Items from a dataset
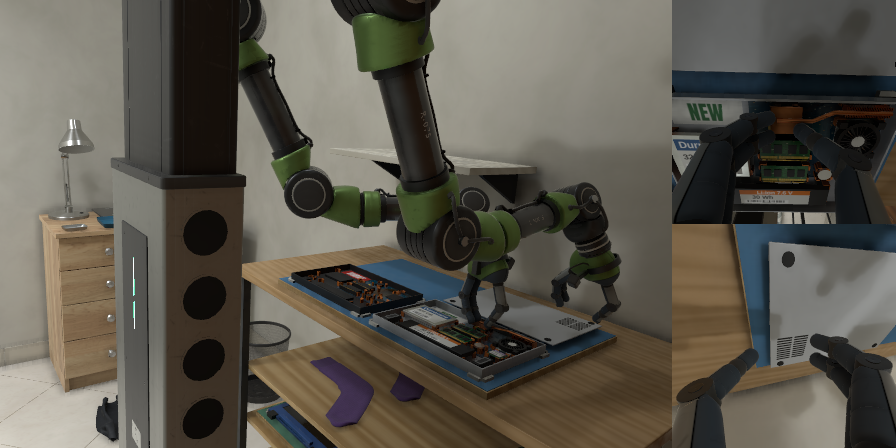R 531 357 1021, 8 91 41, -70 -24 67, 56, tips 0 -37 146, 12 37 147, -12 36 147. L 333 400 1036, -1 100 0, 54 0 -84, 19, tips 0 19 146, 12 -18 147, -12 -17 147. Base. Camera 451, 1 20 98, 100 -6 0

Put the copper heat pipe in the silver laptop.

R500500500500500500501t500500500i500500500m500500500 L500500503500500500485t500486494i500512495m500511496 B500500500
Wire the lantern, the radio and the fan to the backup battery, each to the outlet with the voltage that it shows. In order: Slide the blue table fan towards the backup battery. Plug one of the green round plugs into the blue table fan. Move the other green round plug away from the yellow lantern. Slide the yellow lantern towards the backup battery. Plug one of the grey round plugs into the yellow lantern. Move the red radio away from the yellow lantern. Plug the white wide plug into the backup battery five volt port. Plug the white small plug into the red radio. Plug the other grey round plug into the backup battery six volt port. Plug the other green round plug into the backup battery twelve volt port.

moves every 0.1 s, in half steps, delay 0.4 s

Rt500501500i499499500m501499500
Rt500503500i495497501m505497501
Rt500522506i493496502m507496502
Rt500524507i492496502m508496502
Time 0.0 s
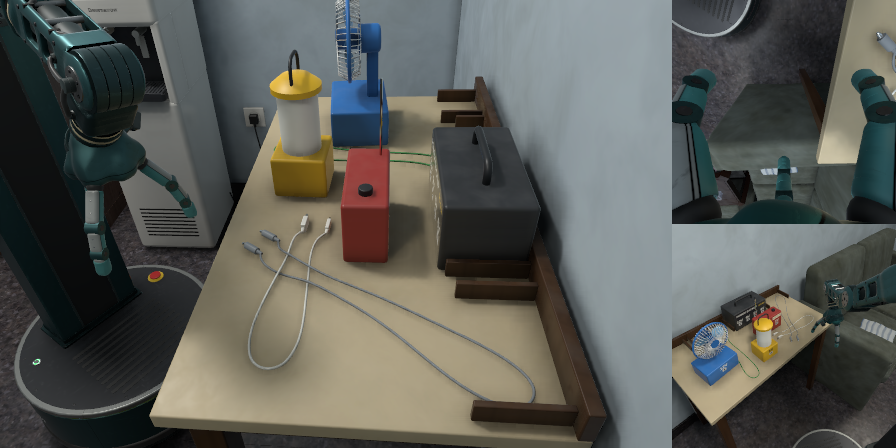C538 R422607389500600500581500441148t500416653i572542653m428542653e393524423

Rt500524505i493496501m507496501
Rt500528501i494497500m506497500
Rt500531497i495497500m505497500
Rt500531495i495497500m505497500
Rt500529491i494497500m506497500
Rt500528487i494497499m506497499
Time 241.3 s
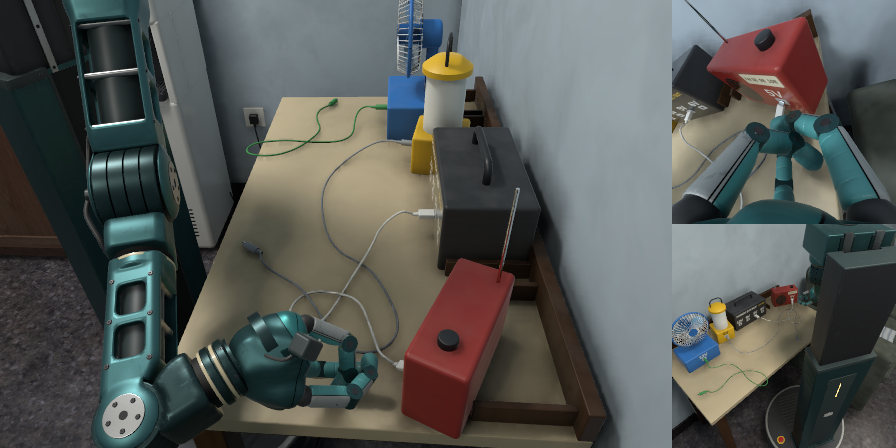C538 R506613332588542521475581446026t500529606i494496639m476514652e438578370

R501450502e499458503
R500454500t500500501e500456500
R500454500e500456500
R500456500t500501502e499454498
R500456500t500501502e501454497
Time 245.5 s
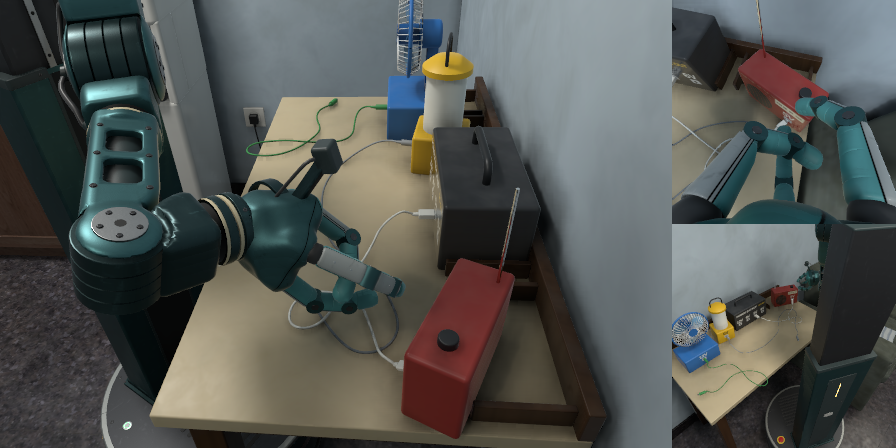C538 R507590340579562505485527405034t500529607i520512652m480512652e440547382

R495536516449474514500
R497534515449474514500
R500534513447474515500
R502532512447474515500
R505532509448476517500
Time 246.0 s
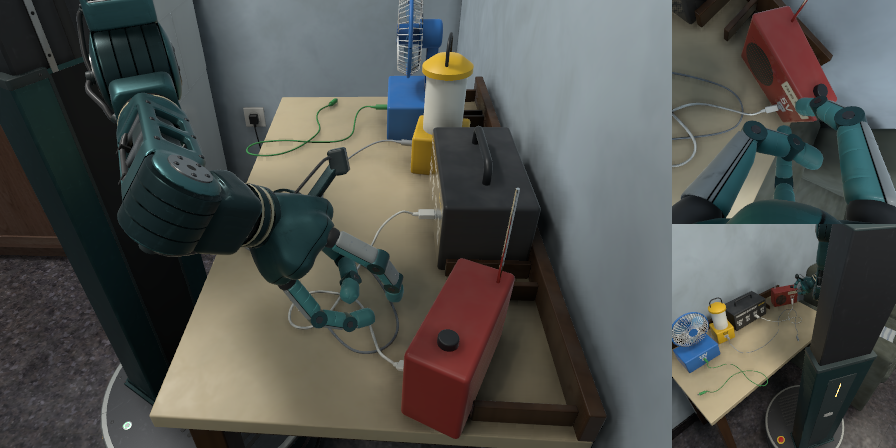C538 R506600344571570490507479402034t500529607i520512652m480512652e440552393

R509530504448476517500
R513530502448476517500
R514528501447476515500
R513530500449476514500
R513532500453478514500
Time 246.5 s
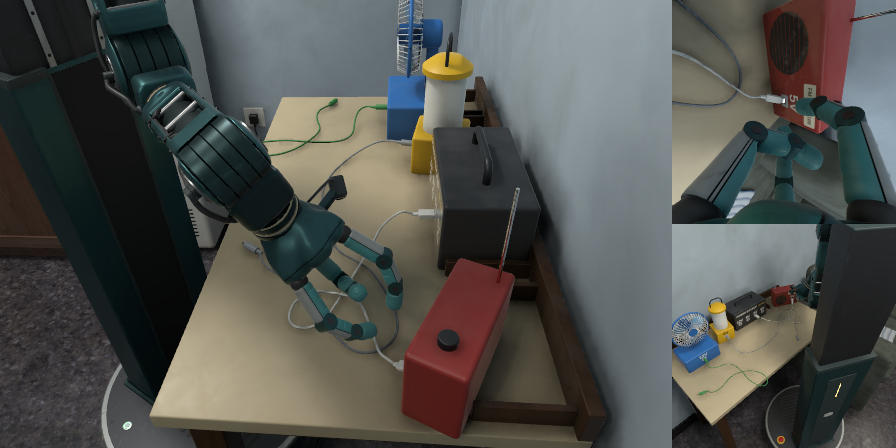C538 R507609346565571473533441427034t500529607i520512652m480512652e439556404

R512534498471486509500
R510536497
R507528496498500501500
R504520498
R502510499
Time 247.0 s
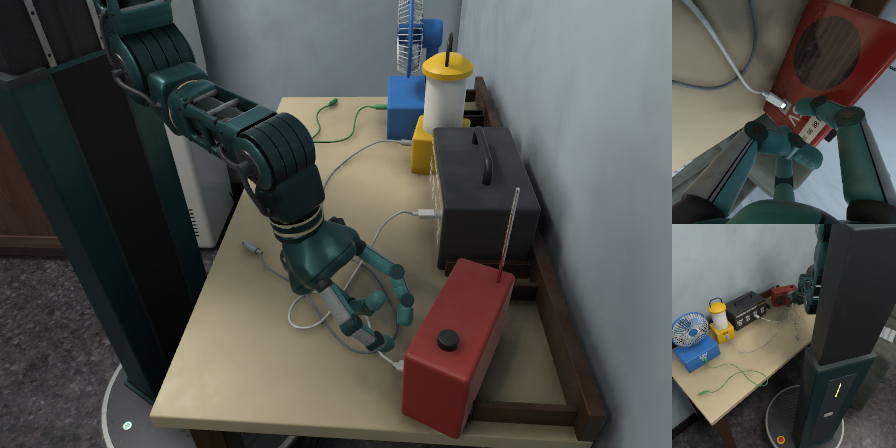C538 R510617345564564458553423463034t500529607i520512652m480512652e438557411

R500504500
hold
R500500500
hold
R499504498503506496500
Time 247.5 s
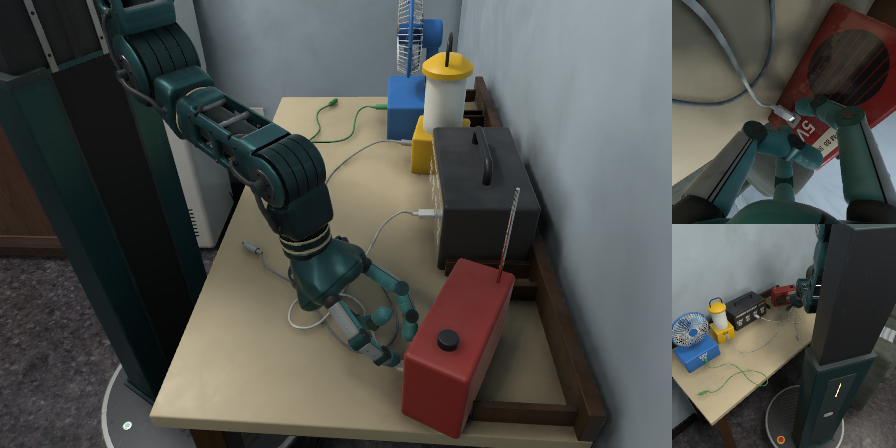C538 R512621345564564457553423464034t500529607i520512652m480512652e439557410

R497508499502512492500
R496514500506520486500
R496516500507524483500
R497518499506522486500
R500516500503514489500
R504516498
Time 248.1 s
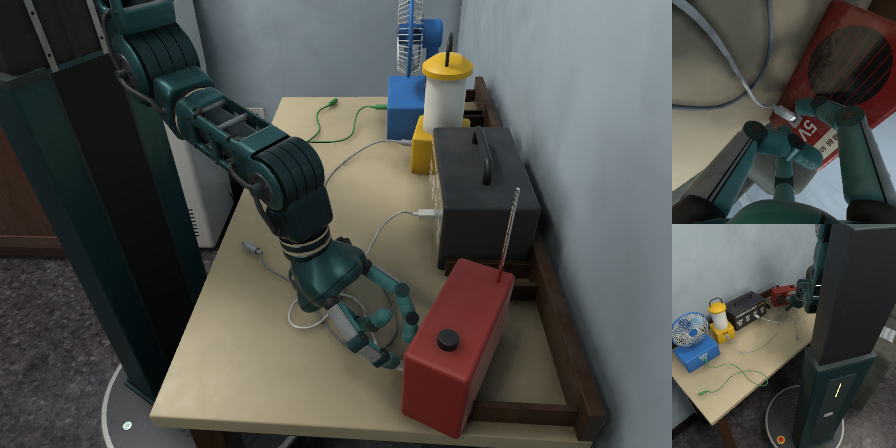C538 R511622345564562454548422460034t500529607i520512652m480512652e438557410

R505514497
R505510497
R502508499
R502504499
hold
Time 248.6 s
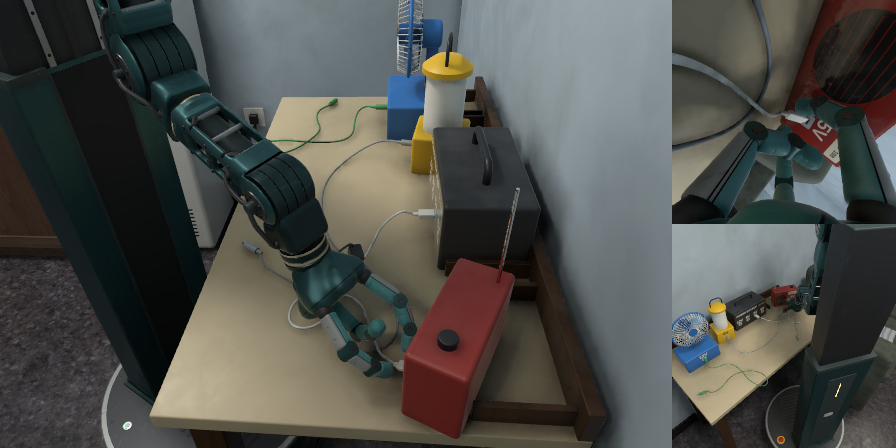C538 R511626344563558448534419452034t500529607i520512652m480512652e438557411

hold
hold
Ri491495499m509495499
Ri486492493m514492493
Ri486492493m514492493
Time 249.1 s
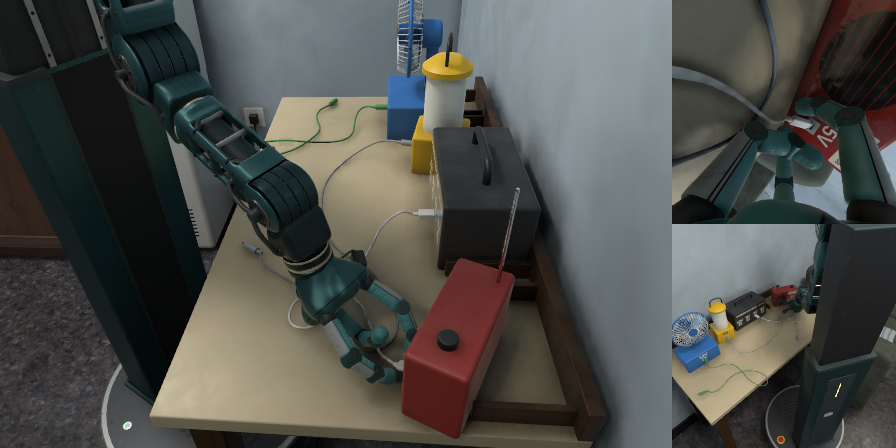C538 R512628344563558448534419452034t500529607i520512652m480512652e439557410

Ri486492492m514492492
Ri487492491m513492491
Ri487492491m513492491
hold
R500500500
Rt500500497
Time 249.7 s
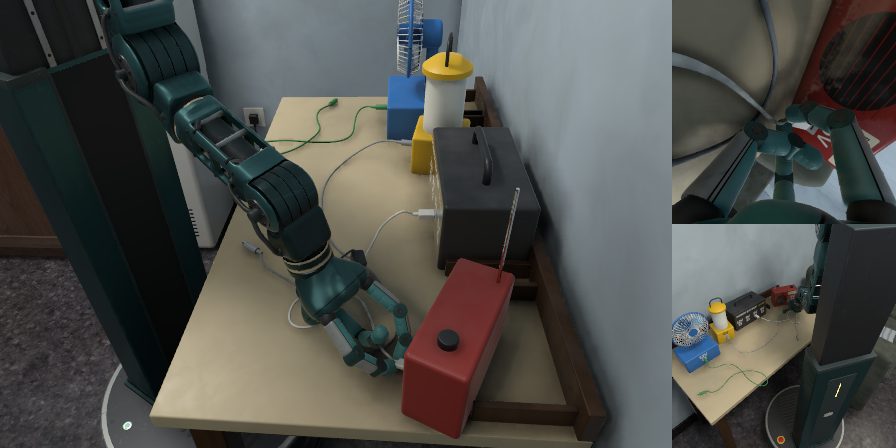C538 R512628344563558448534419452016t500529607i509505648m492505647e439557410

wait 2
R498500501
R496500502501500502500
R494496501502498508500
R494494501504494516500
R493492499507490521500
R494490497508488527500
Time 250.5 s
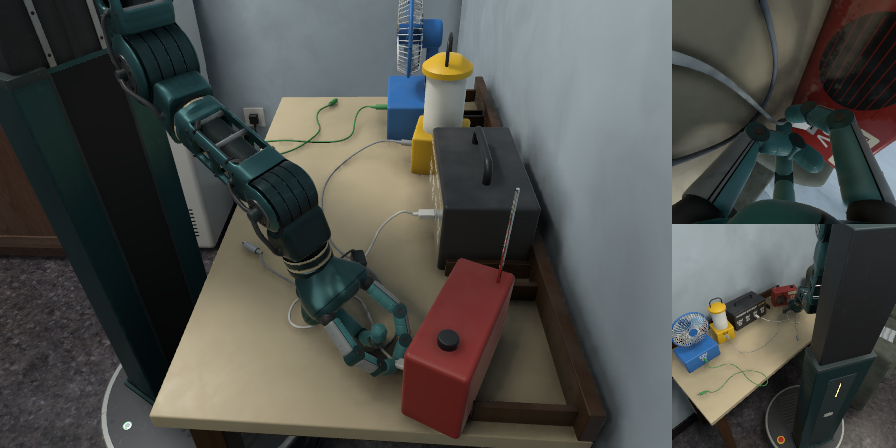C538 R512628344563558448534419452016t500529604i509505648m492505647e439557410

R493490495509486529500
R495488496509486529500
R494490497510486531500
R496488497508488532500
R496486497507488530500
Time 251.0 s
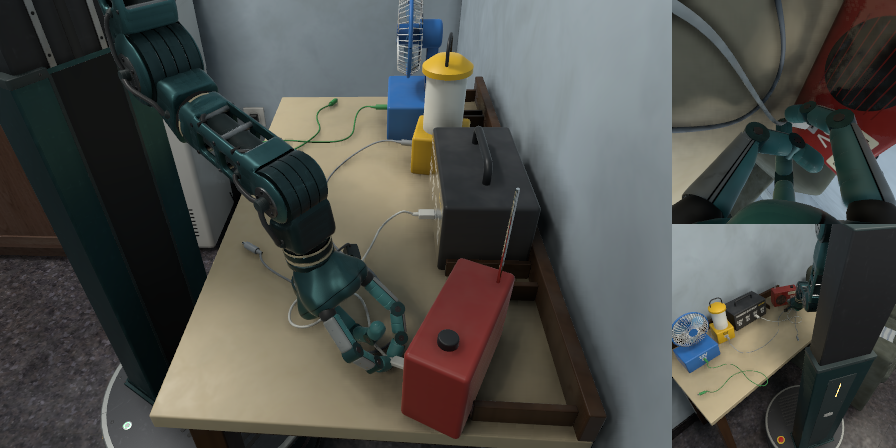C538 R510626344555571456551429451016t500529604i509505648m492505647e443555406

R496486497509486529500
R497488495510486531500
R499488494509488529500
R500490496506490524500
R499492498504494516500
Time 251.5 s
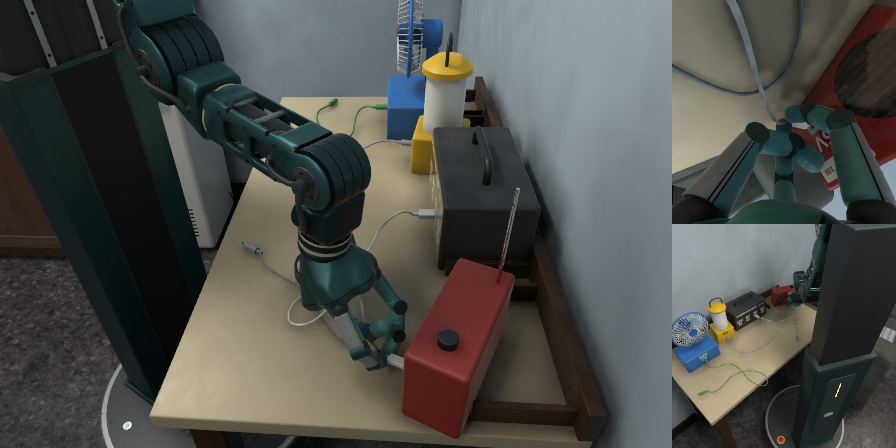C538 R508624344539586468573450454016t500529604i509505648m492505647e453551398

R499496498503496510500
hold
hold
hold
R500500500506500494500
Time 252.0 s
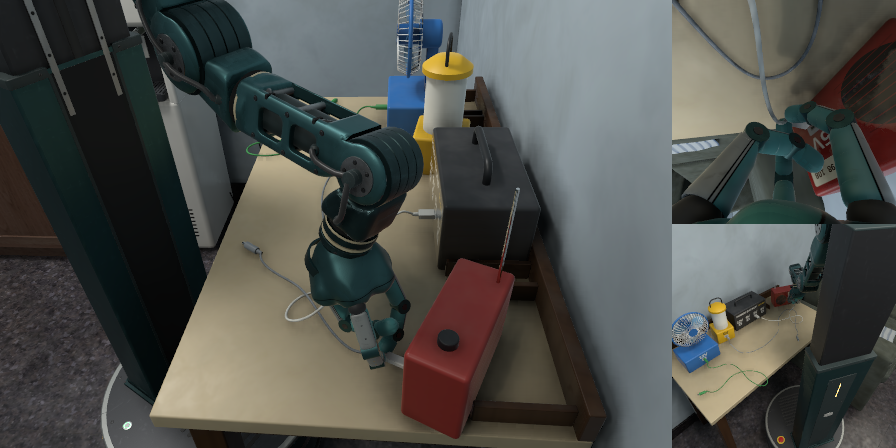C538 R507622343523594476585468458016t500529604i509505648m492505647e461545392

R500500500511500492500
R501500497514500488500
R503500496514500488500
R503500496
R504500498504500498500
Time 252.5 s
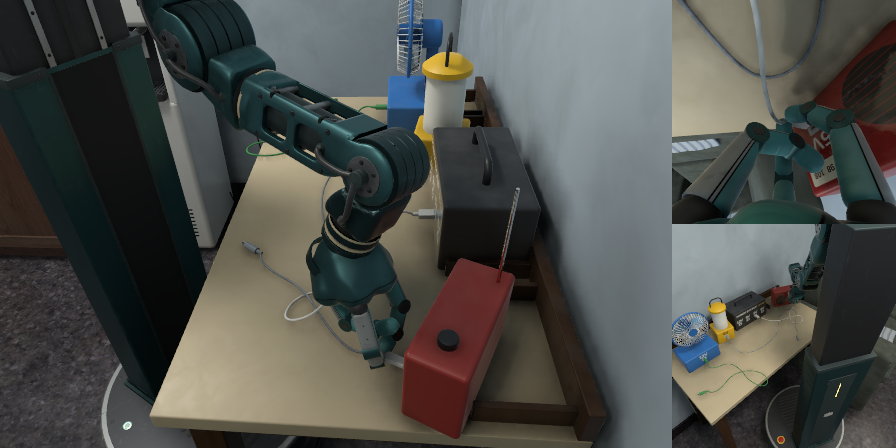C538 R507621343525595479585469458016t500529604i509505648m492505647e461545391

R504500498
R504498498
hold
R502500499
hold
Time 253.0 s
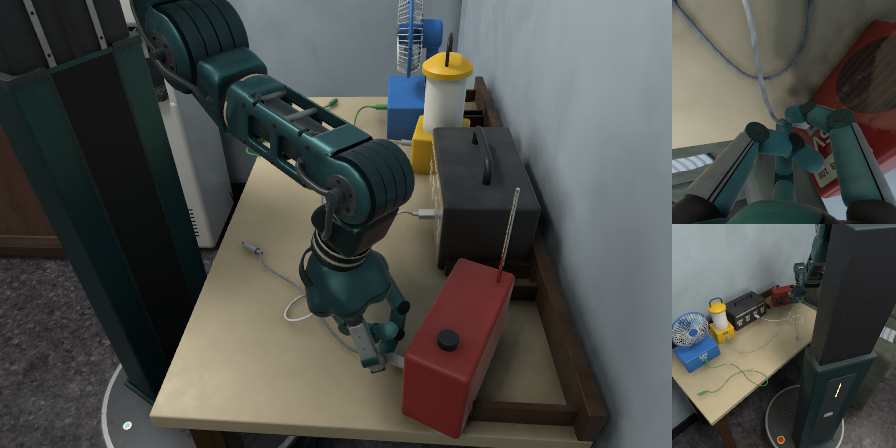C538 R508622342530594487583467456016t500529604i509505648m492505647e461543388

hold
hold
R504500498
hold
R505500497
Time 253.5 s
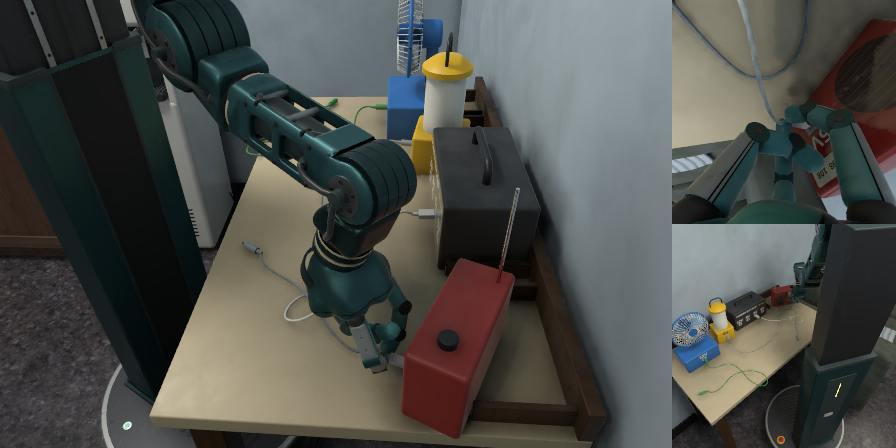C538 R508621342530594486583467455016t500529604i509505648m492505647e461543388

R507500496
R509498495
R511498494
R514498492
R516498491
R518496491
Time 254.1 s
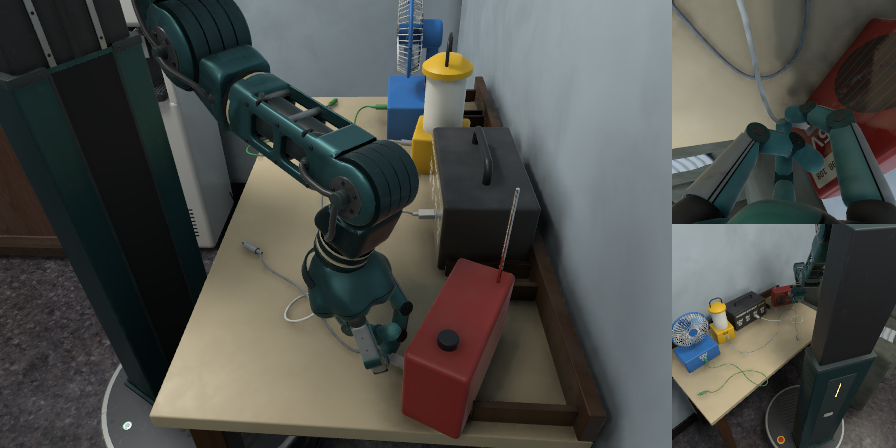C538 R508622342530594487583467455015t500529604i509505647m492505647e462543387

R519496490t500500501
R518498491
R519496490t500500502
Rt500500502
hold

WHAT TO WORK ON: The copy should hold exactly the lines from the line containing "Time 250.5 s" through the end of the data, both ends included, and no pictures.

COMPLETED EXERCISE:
Time 250.5 s
C538 R512628344563558448534419452016t500529604i509505648m492505647e439557410

R493490495509486529500
R495488496509486529500
R494490497510486531500
R496488497508488532500
R496486497507488530500
Time 251.0 s
C538 R510626344555571456551429451016t500529604i509505648m492505647e443555406

R496486497509486529500
R497488495510486531500
R499488494509488529500
R500490496506490524500
R499492498504494516500
Time 251.5 s
C538 R508624344539586468573450454016t500529604i509505648m492505647e453551398

R499496498503496510500
hold
hold
hold
R500500500506500494500
Time 252.0 s
C538 R507622343523594476585468458016t500529604i509505648m492505647e461545392

R500500500511500492500
R501500497514500488500
R503500496514500488500
R503500496
R504500498504500498500
Time 252.5 s
C538 R507621343525595479585469458016t500529604i509505648m492505647e461545391

R504500498
R504498498
hold
R502500499
hold
Time 253.0 s
C538 R508622342530594487583467456016t500529604i509505648m492505647e461543388

hold
hold
R504500498
hold
R505500497
Time 253.5 s
C538 R508621342530594486583467455016t500529604i509505648m492505647e461543388

R507500496
R509498495
R511498494
R514498492
R516498491
R518496491
Time 254.1 s
C538 R508622342530594487583467455015t500529604i509505647m492505647e462543387

R519496490t500500501
R518498491
R519496490t500500502
Rt500500502
hold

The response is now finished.